Unfortunately, hyperpigmentation is a common skin condition that can affect almost anyone. It becomes particularly obvious as we get older and have spent more time in the sun. But the good news is that hyperpigmentation can be treated with a range of new technologies and topical fading agents. Below, we've covered everything you need to know about how to treat the annoying skin condition.
What causes skin hyperpigmentation?
Skin hyperpigmentation is caused when the melanin levels in the skin increase, creating brown spots or patches and areas of discoloration, often on the face and areas frequently exposed to the sun. The best-known causes are:
Sun damage.One of the most common forms of hyperpigmentation is damage caused by UVA/UVB rays, which can result in a tan, freckles, and sun spots.
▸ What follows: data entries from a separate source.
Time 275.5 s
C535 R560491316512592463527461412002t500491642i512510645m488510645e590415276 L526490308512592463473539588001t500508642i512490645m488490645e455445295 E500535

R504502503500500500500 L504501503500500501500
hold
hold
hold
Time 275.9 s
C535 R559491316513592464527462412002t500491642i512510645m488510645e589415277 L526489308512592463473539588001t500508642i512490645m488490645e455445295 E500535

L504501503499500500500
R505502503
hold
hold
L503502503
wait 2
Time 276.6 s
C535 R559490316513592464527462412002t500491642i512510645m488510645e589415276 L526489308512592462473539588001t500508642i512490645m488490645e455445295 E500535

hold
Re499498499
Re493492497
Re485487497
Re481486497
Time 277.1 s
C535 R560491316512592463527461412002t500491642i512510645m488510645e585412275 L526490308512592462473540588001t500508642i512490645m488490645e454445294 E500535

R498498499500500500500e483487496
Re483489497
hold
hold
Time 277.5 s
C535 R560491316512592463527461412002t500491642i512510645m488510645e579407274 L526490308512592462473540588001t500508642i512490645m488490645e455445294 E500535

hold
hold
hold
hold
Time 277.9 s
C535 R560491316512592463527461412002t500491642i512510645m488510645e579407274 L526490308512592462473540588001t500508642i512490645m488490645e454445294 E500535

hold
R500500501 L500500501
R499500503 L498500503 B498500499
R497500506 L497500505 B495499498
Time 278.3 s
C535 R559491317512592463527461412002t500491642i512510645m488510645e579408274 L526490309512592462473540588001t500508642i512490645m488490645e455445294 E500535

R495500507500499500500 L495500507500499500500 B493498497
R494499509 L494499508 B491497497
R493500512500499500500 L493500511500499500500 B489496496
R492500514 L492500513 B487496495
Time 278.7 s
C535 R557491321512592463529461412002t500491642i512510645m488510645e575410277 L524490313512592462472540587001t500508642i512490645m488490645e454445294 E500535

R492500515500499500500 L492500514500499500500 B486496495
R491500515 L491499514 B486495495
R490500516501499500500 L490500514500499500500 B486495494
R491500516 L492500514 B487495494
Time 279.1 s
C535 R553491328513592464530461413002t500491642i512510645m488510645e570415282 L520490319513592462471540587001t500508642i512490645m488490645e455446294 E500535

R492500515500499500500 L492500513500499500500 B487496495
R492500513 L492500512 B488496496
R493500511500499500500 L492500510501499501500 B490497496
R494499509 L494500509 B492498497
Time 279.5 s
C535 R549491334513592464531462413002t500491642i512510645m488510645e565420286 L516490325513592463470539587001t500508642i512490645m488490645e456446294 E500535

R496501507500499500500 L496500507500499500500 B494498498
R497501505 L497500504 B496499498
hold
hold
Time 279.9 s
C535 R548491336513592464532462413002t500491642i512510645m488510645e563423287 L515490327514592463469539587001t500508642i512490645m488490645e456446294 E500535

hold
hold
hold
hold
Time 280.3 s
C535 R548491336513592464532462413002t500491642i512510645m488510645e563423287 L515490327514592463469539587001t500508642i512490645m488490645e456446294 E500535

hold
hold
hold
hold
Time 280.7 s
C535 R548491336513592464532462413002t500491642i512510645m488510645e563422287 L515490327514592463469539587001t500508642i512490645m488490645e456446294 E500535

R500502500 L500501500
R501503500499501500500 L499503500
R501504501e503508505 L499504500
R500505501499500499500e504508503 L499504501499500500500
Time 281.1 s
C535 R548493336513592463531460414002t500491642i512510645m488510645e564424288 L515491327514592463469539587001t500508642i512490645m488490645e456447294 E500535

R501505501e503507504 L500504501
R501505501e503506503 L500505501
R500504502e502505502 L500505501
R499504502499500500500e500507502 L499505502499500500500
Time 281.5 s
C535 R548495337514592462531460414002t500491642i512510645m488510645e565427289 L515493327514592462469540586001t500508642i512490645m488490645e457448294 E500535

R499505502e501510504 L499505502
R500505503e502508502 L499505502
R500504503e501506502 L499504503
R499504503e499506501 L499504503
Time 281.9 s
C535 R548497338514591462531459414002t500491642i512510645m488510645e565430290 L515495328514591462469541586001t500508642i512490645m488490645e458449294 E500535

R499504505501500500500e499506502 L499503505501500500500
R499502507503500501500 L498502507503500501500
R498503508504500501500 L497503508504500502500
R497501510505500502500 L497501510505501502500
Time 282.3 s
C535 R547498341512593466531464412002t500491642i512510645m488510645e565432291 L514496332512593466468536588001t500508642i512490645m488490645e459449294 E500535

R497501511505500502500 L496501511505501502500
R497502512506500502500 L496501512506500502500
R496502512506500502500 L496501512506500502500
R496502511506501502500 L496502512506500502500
Wearing sunscreen everyday (yes, even when it's cloudy and during winter) will stop harmful rays form reaching your skin.
"Make sure your sunscreen offers broad-spectrum cover against UVA and UVB," explained Rachel McAdam, scientific communications and education manager for skincare brand La Roche-Posay. "By consistently protecting skin against the sun, brown marks may begin to fade."
Melasma.This is more specific than sun damage, and is caused by hormonal changes, including those from pregnancy, the oral contraceptive pill, and hormone replacement therapy (HRT) after menopause.
"Melasma or chloasma is partly due to a person's skin type, with a big component due to UVA and hormones, made worse with many oral contraceptives and pregnancy," said dermatologist Dr. John Sullivan. "Where melasma mainly affects the face [cheeks, nose, forehead and upper lip], the HRT-related one can be more the forearms or chest."
Acne.Unfortunately, if you have suffered from acne, you might also suffer from post-inflammatory hyperpigmentation. Occurring in areas where you've had breakouts, this skin discoloration is a side effect of the skin's healing process.
What are some hyperpigmentation treatments?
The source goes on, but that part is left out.